Je l’avais remarqué. Sans plus. Maurice Abramovitch avait une réputation de face de glace. Jamais un sourire. Un self contrôle à toute épreuve. Et pas un mot plus haut que l’autre. Comment deviner qu’il pouvait exprimer un sentiment quelconque ?

« Tu n’es pas psychologue. Un client, c’est un client. On doit le ménager, lui en donner pour son argent, et faire en sorte qu’il soit satisfait… C’est la règle, dans n’importe quel commerce. Même dans le nôtre. Je ne veux pas t’embêter, mais une mère et surtout une femme sent ces choses-là… Écoute-moi bien. Il faut que je te dise : tu as toujours pris ça comme un jeu. Depuis ton plus jeune âge. On ne joue pas avec les affaires. Les tiennes particulièrement. Si tu étais entré dans la police –  l’orthodoxe –, tu saurais ces choses-là. Ils ont des écoles qui apprennent la psychologie, la diplomatie et… La psychologie est une arme. »

Elle se tut, le temps de l’infusion du sachet de thé Earl Grey dans l’eau bouillante, perdue dans des pensées qu’elle ne put s’empêcher de faire partager.
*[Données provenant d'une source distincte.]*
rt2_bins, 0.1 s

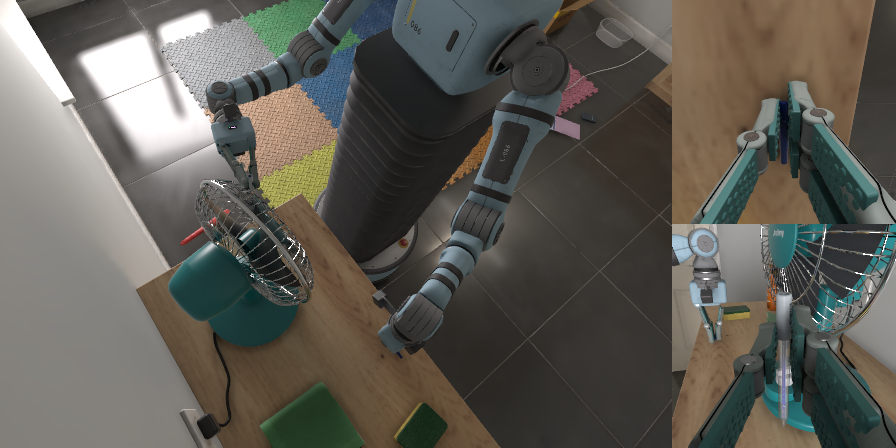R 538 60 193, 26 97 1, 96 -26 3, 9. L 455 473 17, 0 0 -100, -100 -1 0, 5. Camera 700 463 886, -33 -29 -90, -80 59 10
« J’ai fait un rêve, tu entrais dans la police. Tu devenais commissaire. Mon fils commissaire ! Un honneur à en rendre jalouse tante Rivke… »

Tante Rivke était un personnage mythique que je n’eus jamais l’occasion de rencontrer et qu’elle invoquait de temps à autre quand le besoin s’en faisait sentir, pour meubler le désert de notre arbre généalogique.

« Malheureusement, ce n’était qu’un rêve… »Elle versa du thé.